Big data processing is one of the critical aspects of this digital era. Companies use more artificial intelligence, machine learning, and data analytics, which produce and collect more data. Therefore, it results in massive amounts of data that needs to be queried and analyzed efficiently.
Here’s where cloud computing and Presto can help.
What Is Presto?
According to Amazon AWS definition: Presto is a distributed SQL query engine, created to perform fast analytic queries on datasets of any size. It was rebranded at the end of 2020 as Trino to separate the project from Prestodb.
Presto has the advantage of being open-source, which means it is updated regularly and developers contribute to it often.
The Presto platform works with non-relational data sources like:
- Amazon S3
And relational databases like:
- PostgresSQL and
- MS SQL Server
With Presto, you can query data wherever it is stored. That means you don’t need to transfer the data into a relational database or data warehouse. Presto was created for SQL and supports standard SQL semantics. This includes sub-queries, complex queries, outer joins, distinct counts, and approximate percentiles.
Executing queries is also faster, as it runs parallel to a memory-based architecture. Therefore, you don’t have to worry anymore about how long it could take to query a massive database. The results come back in seconds.
Learn how to deploy Presto and its architecture on their documentation.
Key SQL concepts are widely known. To understand how Presto works, we first need to understand its core concepts.
Presto uses two server types: the coordinator server and the worker server. The worker nodes process the queries, fetching data from the connectors. The coordinator fetches the results and sends them to the client. Coordinator servers also parse statements and manage nodes.
It works similar to Massive Parallel Processing database management systems.
Image Source: tutorialspoint
Presto uses connectors to link between the distributed system and the source, for instance, Amazon S3. Presto’s numerous connectors, to relational and non-relational sources, make the system extensible to almost any data source.
How Presto processes queries?
When presto receives a query, it executes it by breaking it into multiple stages. Typically the system creates a root stage and related stages. The stages are then distributed into tasks across the worker nodes.
Advantages of using Presto
Presto is becoming very popular with large enterprises like Netflix, Facebook, Atlassian, and Airbnb. For instance, Facebook uses Presto to process one petabyte of data every day, running over 30k queries.
Presto includes two separate open-source projects: PrestoSQL (now called Trino) and PrestoDB. It is very popular for a wide array of use cases, across different types of data lakes and data warehouses.

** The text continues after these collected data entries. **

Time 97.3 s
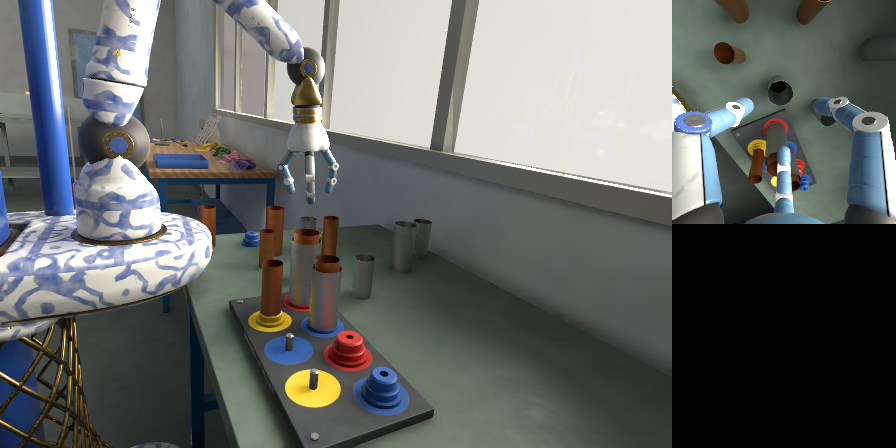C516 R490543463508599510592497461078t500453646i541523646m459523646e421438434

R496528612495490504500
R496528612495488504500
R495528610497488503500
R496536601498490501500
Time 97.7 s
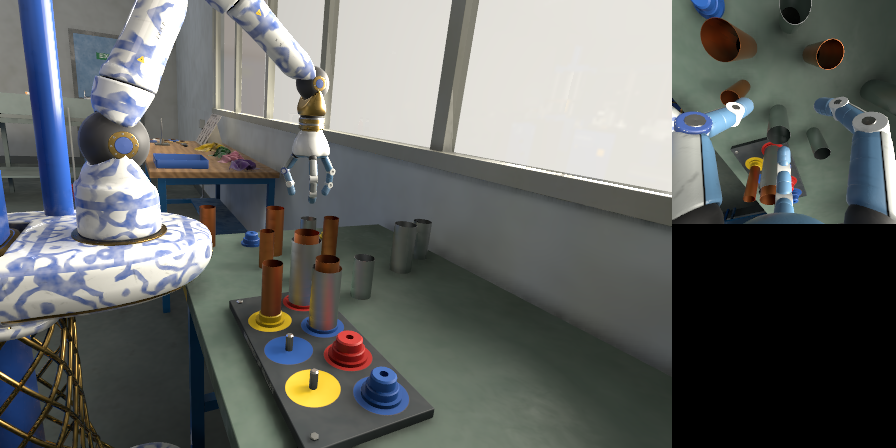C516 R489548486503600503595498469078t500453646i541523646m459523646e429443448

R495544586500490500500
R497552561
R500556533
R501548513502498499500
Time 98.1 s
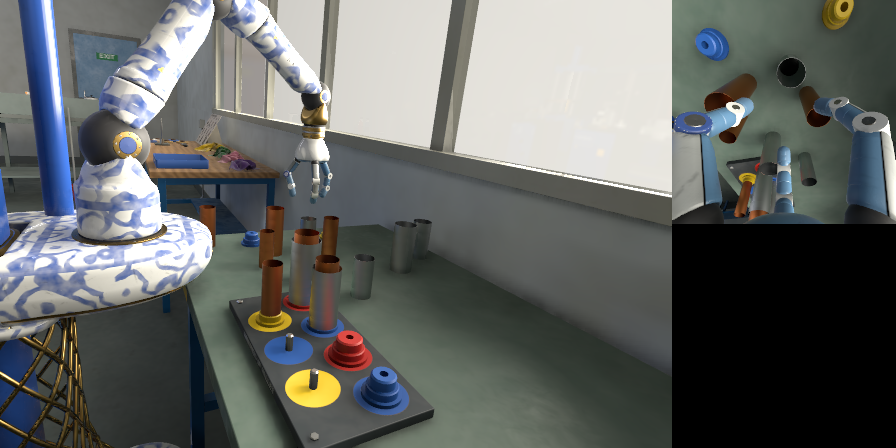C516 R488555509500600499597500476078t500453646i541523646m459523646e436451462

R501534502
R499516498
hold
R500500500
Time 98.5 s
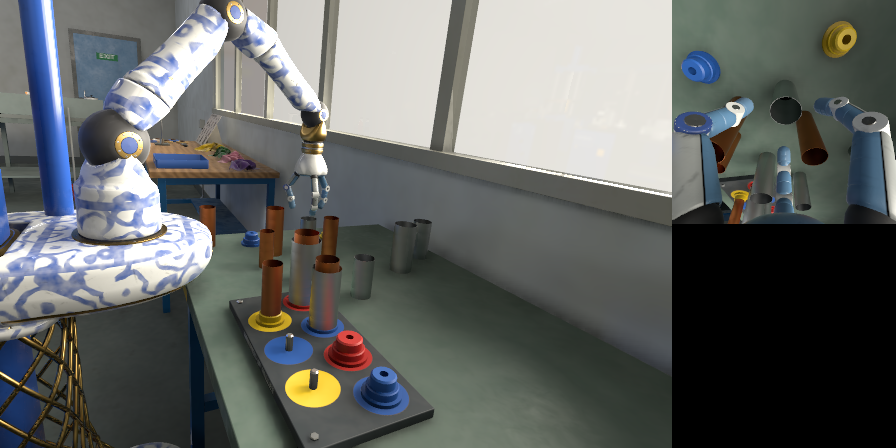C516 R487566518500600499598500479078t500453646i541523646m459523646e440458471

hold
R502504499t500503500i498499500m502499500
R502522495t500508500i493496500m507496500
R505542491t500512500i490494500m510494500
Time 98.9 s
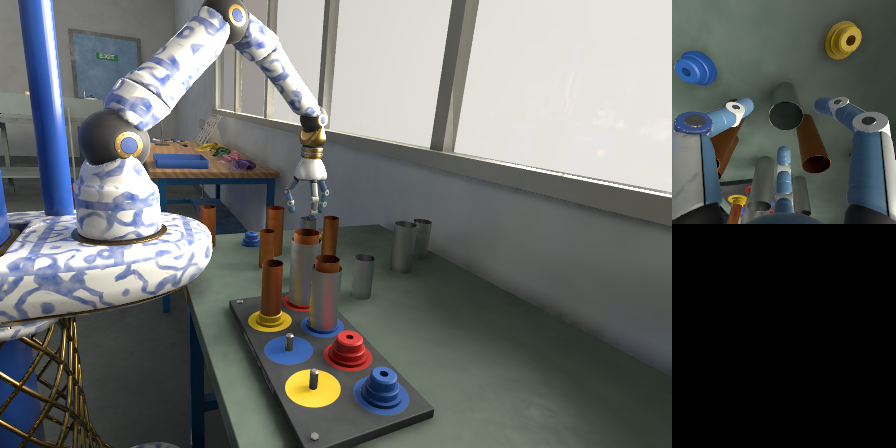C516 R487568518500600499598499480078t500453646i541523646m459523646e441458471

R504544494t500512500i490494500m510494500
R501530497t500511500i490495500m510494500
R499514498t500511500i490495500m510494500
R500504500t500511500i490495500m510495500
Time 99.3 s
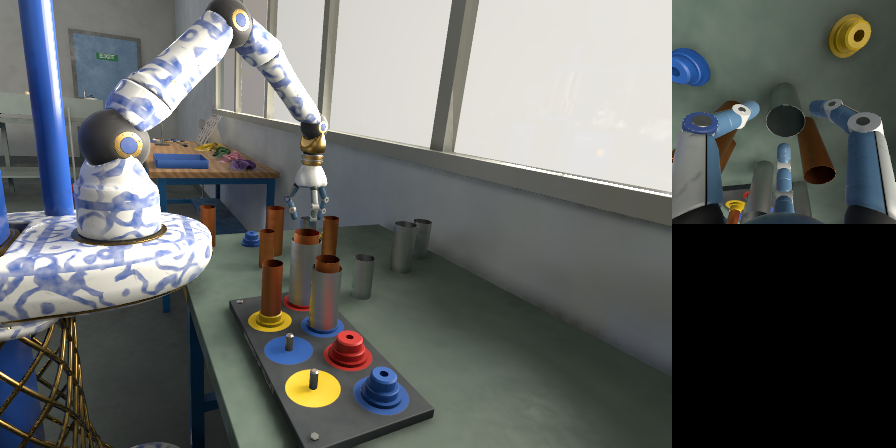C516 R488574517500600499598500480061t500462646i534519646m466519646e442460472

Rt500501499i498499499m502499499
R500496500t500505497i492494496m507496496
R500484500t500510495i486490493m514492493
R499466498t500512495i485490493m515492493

Let’s look at some of the advantages that make Presto so popular.
1. Easy integration
One of the key advantages of Presto is that it integrates with your existing data system without needing modifications. Therefore, by adding Presto you add fast analytics capabilities without needing to tweak your existing system.
2. Faster performance
One of the reasons Presto was developed was because the existing Apache Hive didn’t perform well with interactive queries. Presto is designed to handle interactive BI queries. Besides, it follows the push model, processing a SQL query using multiple stages concurrently, meaning all stages are pipelined without waiting between stages.
Presto also has memory-to-memory data transfer, without the need to write data to disk, enhancing performance.
3. Designed for the cloud
Presto runs storage and computes separately, which makes it very suitable for cloud environments. Companies using PrestoSQL can easily scale up or down depending on the load without causing data loss. This can happen because the Presto cluster doesn’t store any data.
4. Unified SQL interface
SQL is the most popular language for data analytics. Data scientists, analysts, and engineers use SQL for processing, analyzing, and testing data, integrating it with business intelligence tools.

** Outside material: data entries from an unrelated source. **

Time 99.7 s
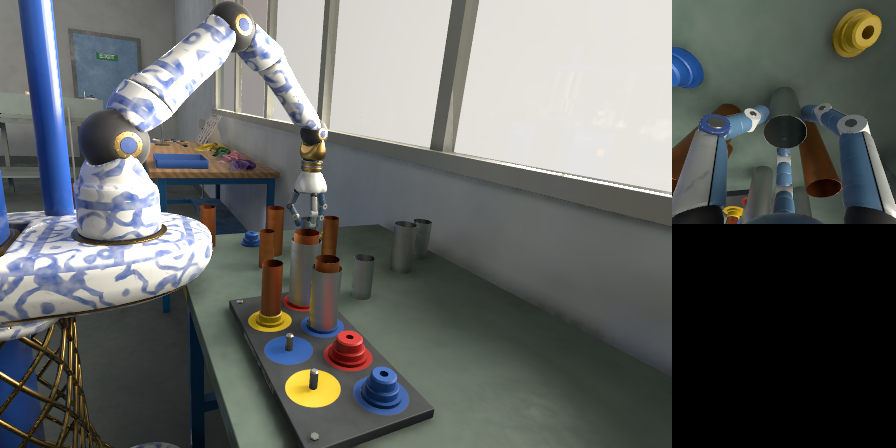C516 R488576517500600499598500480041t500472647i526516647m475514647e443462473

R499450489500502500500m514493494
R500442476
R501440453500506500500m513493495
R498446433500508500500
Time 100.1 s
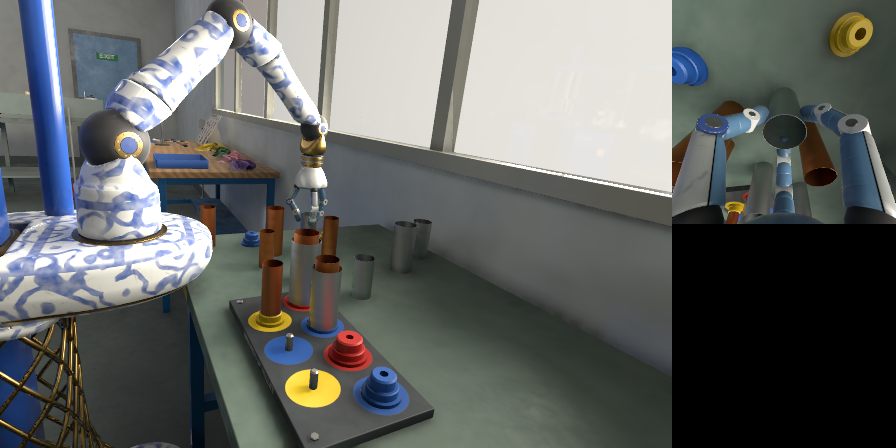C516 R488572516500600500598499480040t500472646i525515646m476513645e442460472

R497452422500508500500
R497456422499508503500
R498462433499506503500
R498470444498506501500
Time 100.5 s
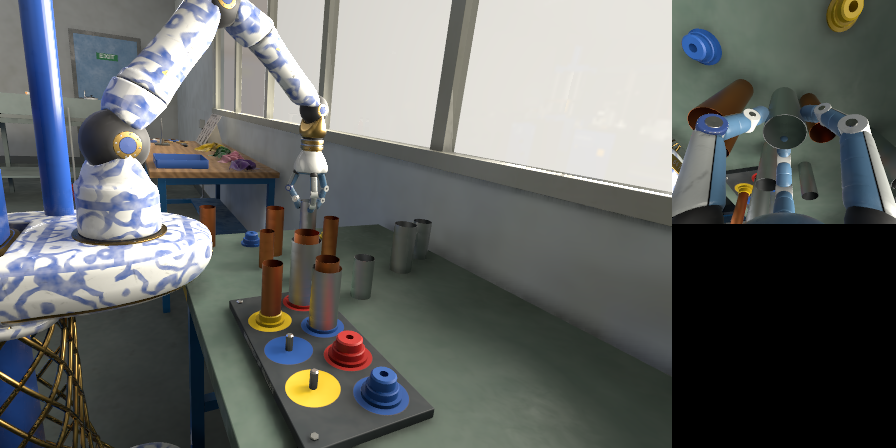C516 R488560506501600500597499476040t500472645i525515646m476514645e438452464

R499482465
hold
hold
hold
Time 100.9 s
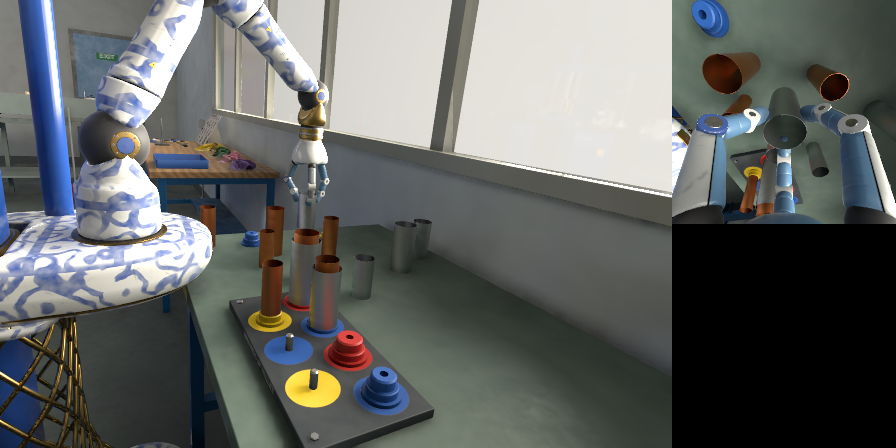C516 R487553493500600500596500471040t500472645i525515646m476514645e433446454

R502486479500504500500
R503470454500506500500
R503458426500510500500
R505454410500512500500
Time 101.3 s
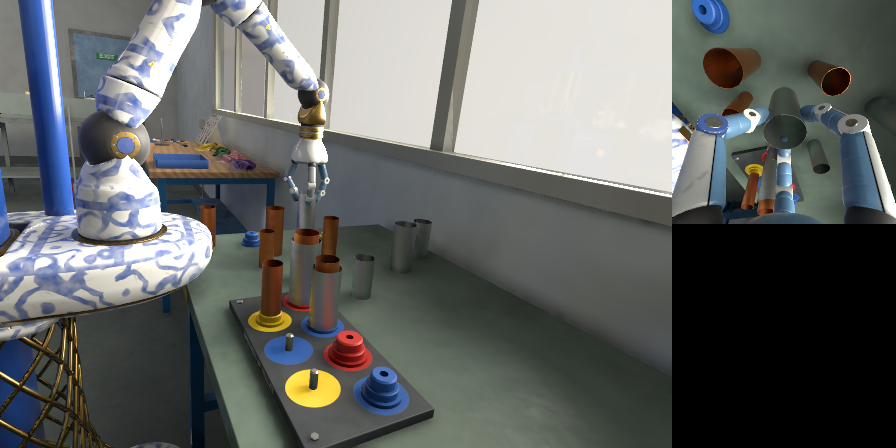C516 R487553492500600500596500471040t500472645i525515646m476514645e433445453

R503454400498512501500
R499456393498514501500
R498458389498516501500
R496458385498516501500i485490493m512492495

Presto has the ability not only to query data from SQL sources but also from NoSQL databases like Elasticsearch and Cassandra. It supports ANSI-SQL and Postgres connectivity. This gives Presto a versatility that other distributed systems don’t have.

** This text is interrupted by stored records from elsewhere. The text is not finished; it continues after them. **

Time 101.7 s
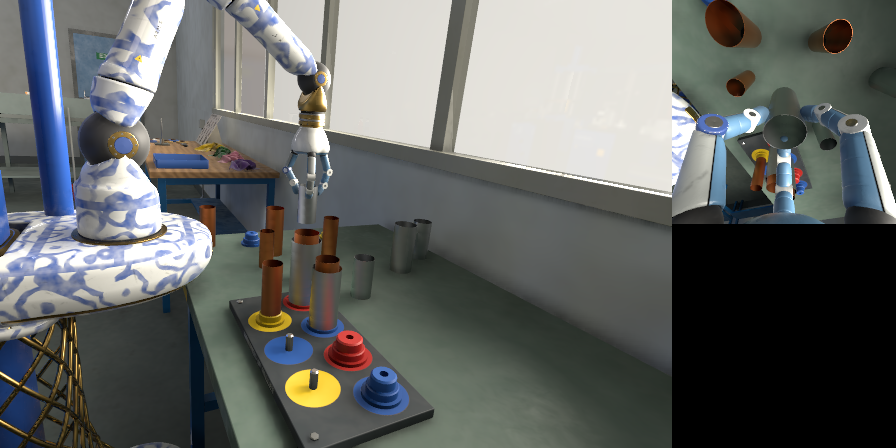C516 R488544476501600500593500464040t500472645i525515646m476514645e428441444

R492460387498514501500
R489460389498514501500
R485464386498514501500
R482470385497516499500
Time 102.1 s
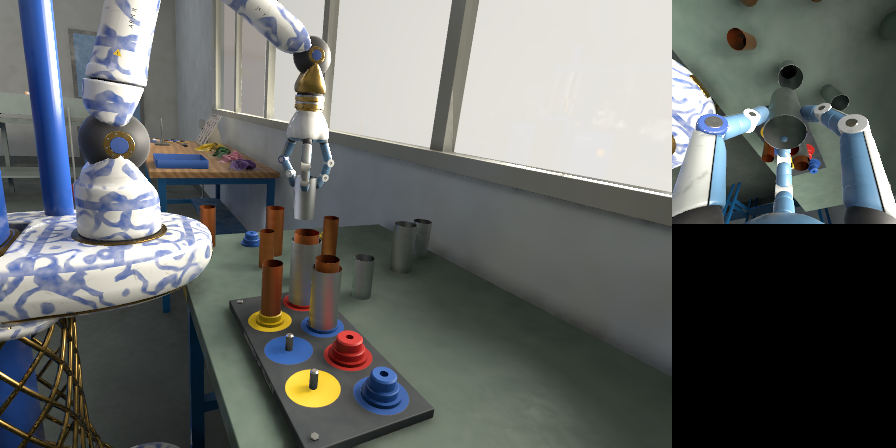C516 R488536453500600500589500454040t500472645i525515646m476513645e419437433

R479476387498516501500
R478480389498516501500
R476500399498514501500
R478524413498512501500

The interface is ideal for medium-sized data because it has the same Window functions that PostgreSQL has.
What can you use Presto for?
Presto is used across industries for a wide variety of use cases. It is especially suitable for ad-hoc and interactive queries. Let’s explore some common use cases:
Data lake analytics
You can use PrestoSQL to query data on a data lake without needing to transform the data. Presto allows you to query data where it sits. Therefore, you can use it to empower your data lake analytics by querying structured and unstructured data.
Ad hoc querying
Presto allows you to run queries anytime regardless of where your data resides. Even better, with Presto connectors, your teams can access datasets in a wide range of data sources, and since queries are run in seconds instead of hours, your system performs faster.
Instead of using legacy batch processing systems, you can use Presto to run queries that are efficient on resources. You can aggregate data from multiple data sources and conduct high-throughput queries.
In summary, Presto has several advantages for companies that need to process large amounts of data, conduct ad hoc, interactive queries, and run analytics from disparate data sources.